O lançamento da minissérie Adolescência, da Netflix, reacende um debate urgente sobre os riscos da violência digital entre jovens. Baseada em uma trama ficcional que gira em torno do assassinato de uma adolescente e da acusação que recai sobre um colega de escola, a produção escancara a vulnerabilidade dos adolescentes em um cenário onde o cyberbullying se dissemina de forma silenciosa e devastadora. Ao mergulhar no cotidiano escolar e digital de seus personagens, a série revela como as agressões virtuais podem escalar até limites irreversíveis — tanto para vítimas quanto para suas famílias.
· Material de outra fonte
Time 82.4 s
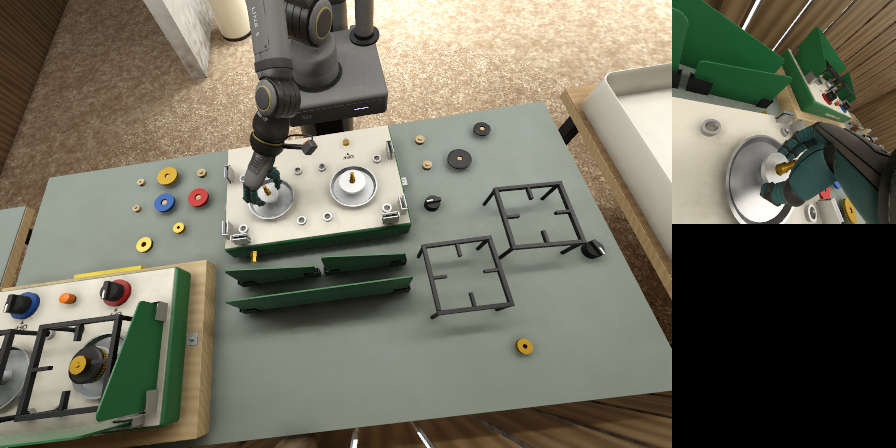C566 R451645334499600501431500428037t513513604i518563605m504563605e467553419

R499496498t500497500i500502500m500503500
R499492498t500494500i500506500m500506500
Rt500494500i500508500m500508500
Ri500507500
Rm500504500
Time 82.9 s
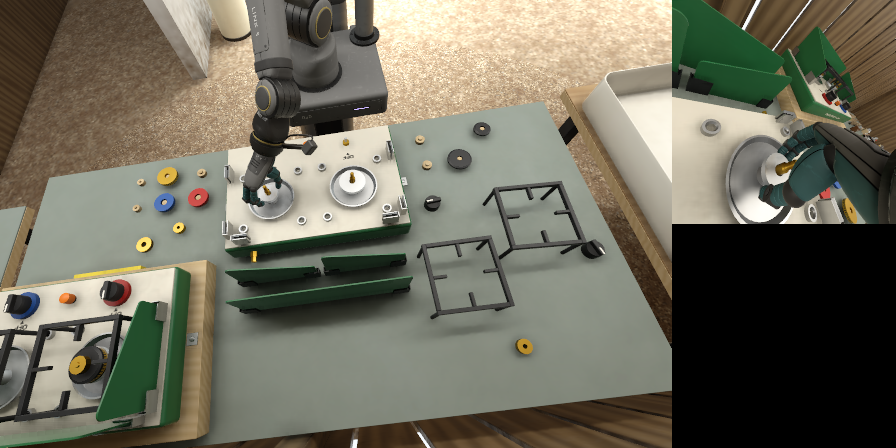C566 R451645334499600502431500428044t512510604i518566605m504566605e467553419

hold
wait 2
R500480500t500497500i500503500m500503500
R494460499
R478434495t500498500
A minissérie retrata de forma crua e realista os danos emocionais e psicológicos que o bullying cibernético pode causar. De acordo com um levantamento do Colégio Notarial do Brasil, os registros de bullying e cyberbullying cresceram, em média, 12% ao ano no país, alcançando um recorde histórico de mais de 120 mil notificações apenas em 2023. O estudo aponta que a maioria dos casos envolve adolescentes entre 12 e 17 anos, sendo que grande parte das agressões ocorre em ambientes escolares e se estende ao universo digital.
Para o advogado Paulo Akiyama, especialista em direito de família e com atuação recorrente em temas ligados à proteção de crianças e adolescentes, a obra cumpre um papel importante ao escancarar um problema cada vez mais presente na vida dos jovens. “O que essa série faz é traduzir em dramaturgia aquilo que muitos pais e educadores ainda não conseguiram enxergar: a internet não é um território neutro, e os danos ali causados têm efeitos reais, profundos e, por vezes, irreversíveis”, comenta.
Segundo Akiyama, o bullying digital atinge não apenas os adolescentes diretamente envolvidos, mas também desestrutura lares inteiros. “Muitos pais não percebem os sinais de alerta até que os efeitos se tornem drásticos. Quando o ambiente digital se transforma em instrumento de violência, a saúde mental dos jovens se fragiliza e o diálogo dentro de casa precisa ser resgatado com urgência”, alerta o advogado.
A responsabilidade coletiva na prevenção
A série também chama atenção para a responsabilidade compartilhada na prevenção ao cyberbullying. Escolas, pais e a própria sociedade precisam assumir o compromisso de criar ambientes mais seguros e respeitosos — tanto no mundo real quanto no digital. Akiyama destaca que as instituições de ensino têm papel fundamental nesse processo, ao promoverem ações educativas e acolhedoras. “Não basta apenas punir depois do ocorrido. As escolas precisam atuar na formação de uma cultura de empatia, onde a violência não tenha espaço para se manifestar”, pontua.
Entre as medidas práticas que podem ser adotadas, estão programas de conscientização, capacitação de professores para lidar com situações de assédio virtual, canais seguros de denúncia e estímulo a atividades que desenvolvam o senso coletivo e o respeito mútuo entre os alunos.
Em casa, o papel dos pais vai além da vigilância. O especialista afirma que estabelecer um diálogo aberto, orientar sobre os riscos da exposição digital e incentivar o equilíbrio entre a vida online e offline são medidas essenciais. “As famílias precisam conversar sobre esses temas com naturalidade, sem julgamento. Quando o adolescente percebe que tem apoio, ele se sente mais seguro para pedir ajuda”, reforça.
Adolescência, ao colocar o cyberbullying como protagonista de uma tragédia anunciada, atua como uma espécie de espelho da realidade, mostrando que o descaso com o ambiente virtual tem consequências graves. “Não estamos mais lidando com um fenômeno isolado, mas com uma ameaça cotidiana à saúde emocional dos jovens. Essa discussão precisa estar no centro das políticas educacionais e familiares”, conclui Akiyama.